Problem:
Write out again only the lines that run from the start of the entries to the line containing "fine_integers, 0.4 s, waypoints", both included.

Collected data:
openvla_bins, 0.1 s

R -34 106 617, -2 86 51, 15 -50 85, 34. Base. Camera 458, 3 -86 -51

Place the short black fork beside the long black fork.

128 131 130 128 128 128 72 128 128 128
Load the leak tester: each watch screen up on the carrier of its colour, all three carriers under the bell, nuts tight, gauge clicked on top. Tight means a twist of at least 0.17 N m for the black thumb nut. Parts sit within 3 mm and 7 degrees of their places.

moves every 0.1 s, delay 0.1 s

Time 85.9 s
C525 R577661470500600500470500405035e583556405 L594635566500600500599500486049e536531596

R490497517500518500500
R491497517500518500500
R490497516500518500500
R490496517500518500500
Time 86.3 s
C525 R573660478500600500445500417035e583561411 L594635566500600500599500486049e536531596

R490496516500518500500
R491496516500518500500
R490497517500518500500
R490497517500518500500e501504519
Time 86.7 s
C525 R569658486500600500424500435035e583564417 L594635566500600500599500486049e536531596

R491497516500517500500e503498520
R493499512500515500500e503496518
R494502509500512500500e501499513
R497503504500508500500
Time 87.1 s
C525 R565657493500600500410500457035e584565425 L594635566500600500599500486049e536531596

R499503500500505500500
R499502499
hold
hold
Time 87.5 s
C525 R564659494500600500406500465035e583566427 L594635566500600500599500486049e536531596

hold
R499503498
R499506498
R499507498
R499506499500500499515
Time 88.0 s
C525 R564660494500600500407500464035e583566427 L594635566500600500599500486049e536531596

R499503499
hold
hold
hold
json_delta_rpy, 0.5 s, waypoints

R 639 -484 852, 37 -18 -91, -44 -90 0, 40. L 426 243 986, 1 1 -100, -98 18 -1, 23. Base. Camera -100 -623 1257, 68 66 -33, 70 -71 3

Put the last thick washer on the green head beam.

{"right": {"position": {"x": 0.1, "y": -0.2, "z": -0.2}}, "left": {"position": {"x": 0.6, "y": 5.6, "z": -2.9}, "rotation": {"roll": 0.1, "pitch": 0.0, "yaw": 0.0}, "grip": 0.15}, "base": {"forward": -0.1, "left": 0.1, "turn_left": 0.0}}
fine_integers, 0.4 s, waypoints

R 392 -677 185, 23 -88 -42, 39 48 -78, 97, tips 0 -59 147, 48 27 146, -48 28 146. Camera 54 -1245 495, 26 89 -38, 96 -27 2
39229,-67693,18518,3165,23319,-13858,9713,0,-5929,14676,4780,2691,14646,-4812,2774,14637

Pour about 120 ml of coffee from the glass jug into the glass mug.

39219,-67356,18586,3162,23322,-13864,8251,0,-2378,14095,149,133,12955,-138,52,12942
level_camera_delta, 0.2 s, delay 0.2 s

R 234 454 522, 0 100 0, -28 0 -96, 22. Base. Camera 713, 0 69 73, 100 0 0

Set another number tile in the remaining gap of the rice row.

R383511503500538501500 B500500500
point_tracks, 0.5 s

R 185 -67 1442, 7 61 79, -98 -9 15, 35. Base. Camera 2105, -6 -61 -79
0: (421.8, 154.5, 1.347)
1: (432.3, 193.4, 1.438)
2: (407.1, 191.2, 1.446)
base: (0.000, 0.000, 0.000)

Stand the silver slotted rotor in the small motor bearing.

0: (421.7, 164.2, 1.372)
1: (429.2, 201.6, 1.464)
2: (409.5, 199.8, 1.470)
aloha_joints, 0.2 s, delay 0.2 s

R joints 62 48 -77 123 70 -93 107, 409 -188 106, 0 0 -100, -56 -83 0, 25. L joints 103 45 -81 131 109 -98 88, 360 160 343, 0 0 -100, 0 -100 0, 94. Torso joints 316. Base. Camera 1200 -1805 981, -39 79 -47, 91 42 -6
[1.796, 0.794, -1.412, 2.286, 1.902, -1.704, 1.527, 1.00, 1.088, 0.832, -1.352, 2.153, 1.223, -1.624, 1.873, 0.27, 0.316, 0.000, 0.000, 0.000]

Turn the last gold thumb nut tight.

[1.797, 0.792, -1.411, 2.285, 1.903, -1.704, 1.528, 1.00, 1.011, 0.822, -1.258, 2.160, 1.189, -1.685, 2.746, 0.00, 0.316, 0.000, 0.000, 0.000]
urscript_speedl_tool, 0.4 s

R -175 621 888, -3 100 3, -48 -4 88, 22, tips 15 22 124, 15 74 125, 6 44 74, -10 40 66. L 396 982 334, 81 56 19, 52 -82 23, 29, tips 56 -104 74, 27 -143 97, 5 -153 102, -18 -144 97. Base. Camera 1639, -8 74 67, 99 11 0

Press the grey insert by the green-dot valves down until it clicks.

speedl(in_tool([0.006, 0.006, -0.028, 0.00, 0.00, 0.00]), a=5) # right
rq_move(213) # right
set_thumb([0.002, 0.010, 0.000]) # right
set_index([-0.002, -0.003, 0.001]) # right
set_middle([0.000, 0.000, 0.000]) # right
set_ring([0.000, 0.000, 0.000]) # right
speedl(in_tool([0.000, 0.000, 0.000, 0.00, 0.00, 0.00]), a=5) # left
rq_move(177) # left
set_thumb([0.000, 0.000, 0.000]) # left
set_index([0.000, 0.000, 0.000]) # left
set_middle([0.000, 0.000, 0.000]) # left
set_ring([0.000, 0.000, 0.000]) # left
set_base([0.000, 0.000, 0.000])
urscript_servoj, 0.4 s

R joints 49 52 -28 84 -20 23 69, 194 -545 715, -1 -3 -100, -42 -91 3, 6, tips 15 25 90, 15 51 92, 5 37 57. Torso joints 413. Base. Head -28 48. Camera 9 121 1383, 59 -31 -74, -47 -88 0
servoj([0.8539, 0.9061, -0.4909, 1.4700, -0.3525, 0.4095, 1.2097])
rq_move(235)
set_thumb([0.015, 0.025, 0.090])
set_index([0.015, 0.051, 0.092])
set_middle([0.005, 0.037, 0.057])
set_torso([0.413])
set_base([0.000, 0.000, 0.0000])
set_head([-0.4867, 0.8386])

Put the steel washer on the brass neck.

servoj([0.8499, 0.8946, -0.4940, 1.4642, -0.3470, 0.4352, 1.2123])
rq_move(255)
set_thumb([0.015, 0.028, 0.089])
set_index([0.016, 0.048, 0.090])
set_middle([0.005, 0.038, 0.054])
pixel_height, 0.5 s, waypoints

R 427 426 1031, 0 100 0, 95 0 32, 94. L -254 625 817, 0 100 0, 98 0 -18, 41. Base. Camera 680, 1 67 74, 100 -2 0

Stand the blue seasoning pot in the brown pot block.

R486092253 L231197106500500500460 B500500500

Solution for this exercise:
openvla_bins, 0.1 s

R -34 106 617, -2 86 51, 15 -50 85, 34. Base. Camera 458, 3 -86 -51

Place the short black fork beside the long black fork.

128 131 130 128 128 128 72 128 128 128
Load the leak tester: each watch screen up on the carrier of its colour, all three carriers under the bell, nuts tight, gauge clicked on top. Tight means a twist of at least 0.17 N m for the black thumb nut. Parts sit within 3 mm and 7 degrees of their places.

moves every 0.1 s, delay 0.1 s

Time 85.9 s
C525 R577661470500600500470500405035e583556405 L594635566500600500599500486049e536531596

R490497517500518500500
R491497517500518500500
R490497516500518500500
R490496517500518500500
Time 86.3 s
C525 R573660478500600500445500417035e583561411 L594635566500600500599500486049e536531596

R490496516500518500500
R491496516500518500500
R490497517500518500500
R490497517500518500500e501504519
Time 86.7 s
C525 R569658486500600500424500435035e583564417 L594635566500600500599500486049e536531596

R491497516500517500500e503498520
R493499512500515500500e503496518
R494502509500512500500e501499513
R497503504500508500500
Time 87.1 s
C525 R565657493500600500410500457035e584565425 L594635566500600500599500486049e536531596

R499503500500505500500
R499502499
hold
hold
Time 87.5 s
C525 R564659494500600500406500465035e583566427 L594635566500600500599500486049e536531596

hold
R499503498
R499506498
R499507498
R499506499500500499515
Time 88.0 s
C525 R564660494500600500407500464035e583566427 L594635566500600500599500486049e536531596

R499503499
hold
hold
hold
json_delta_rpy, 0.5 s, waypoints

R 639 -484 852, 37 -18 -91, -44 -90 0, 40. L 426 243 986, 1 1 -100, -98 18 -1, 23. Base. Camera -100 -623 1257, 68 66 -33, 70 -71 3

Put the last thick washer on the green head beam.

{"right": {"position": {"x": 0.1, "y": -0.2, "z": -0.2}}, "left": {"position": {"x": 0.6, "y": 5.6, "z": -2.9}, "rotation": {"roll": 0.1, "pitch": 0.0, "yaw": 0.0}, "grip": 0.15}, "base": {"forward": -0.1, "left": 0.1, "turn_left": 0.0}}
fine_integers, 0.4 s, waypoints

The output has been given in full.